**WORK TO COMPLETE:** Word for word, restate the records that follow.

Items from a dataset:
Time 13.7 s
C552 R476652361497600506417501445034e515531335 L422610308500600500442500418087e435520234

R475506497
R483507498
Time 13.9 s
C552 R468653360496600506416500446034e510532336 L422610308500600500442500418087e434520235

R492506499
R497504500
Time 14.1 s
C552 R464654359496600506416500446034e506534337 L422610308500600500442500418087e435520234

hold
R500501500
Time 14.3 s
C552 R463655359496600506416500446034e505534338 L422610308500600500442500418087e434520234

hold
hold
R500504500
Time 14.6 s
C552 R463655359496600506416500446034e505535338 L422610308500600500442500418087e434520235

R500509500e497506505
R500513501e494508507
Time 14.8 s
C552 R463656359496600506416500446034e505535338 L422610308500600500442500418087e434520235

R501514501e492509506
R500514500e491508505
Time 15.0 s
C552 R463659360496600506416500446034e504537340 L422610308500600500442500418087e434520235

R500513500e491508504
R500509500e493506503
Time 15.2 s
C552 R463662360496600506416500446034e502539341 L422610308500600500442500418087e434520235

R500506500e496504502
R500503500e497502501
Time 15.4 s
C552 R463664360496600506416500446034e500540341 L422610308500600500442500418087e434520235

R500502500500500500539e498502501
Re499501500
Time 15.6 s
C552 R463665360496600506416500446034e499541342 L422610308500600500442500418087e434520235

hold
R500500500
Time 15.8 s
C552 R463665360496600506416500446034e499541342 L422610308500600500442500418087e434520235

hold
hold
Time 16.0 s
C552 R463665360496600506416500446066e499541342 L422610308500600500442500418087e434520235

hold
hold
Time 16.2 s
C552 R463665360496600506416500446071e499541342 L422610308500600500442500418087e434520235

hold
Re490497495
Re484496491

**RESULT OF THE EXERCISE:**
Time 13.7 s
C552 R476652361497600506417501445034e515531335 L422610308500600500442500418087e435520234

R475506497
R483507498
Time 13.9 s
C552 R468653360496600506416500446034e510532336 L422610308500600500442500418087e434520235

R492506499
R497504500
Time 14.1 s
C552 R464654359496600506416500446034e506534337 L422610308500600500442500418087e435520234

hold
R500501500
Time 14.3 s
C552 R463655359496600506416500446034e505534338 L422610308500600500442500418087e434520234

hold
hold
R500504500
Time 14.6 s
C552 R463655359496600506416500446034e505535338 L422610308500600500442500418087e434520235

R500509500e497506505
R500513501e494508507
Time 14.8 s
C552 R463656359496600506416500446034e505535338 L422610308500600500442500418087e434520235

R501514501e492509506
R500514500e491508505
Time 15.0 s
C552 R463659360496600506416500446034e504537340 L422610308500600500442500418087e434520235

R500513500e491508504
R500509500e493506503
Time 15.2 s
C552 R463662360496600506416500446034e502539341 L422610308500600500442500418087e434520235

R500506500e496504502
R500503500e497502501
Time 15.4 s
C552 R463664360496600506416500446034e500540341 L422610308500600500442500418087e434520235

R500502500500500500539e498502501
Re499501500
Time 15.6 s
C552 R463665360496600506416500446034e499541342 L422610308500600500442500418087e434520235

hold
R500500500
Time 15.8 s
C552 R463665360496600506416500446034e499541342 L422610308500600500442500418087e434520235

hold
hold
Time 16.0 s
C552 R463665360496600506416500446066e499541342 L422610308500600500442500418087e434520235

hold
hold
Time 16.2 s
C552 R463665360496600506416500446071e499541342 L422610308500600500442500418087e434520235

hold
Re490497495
Re484496491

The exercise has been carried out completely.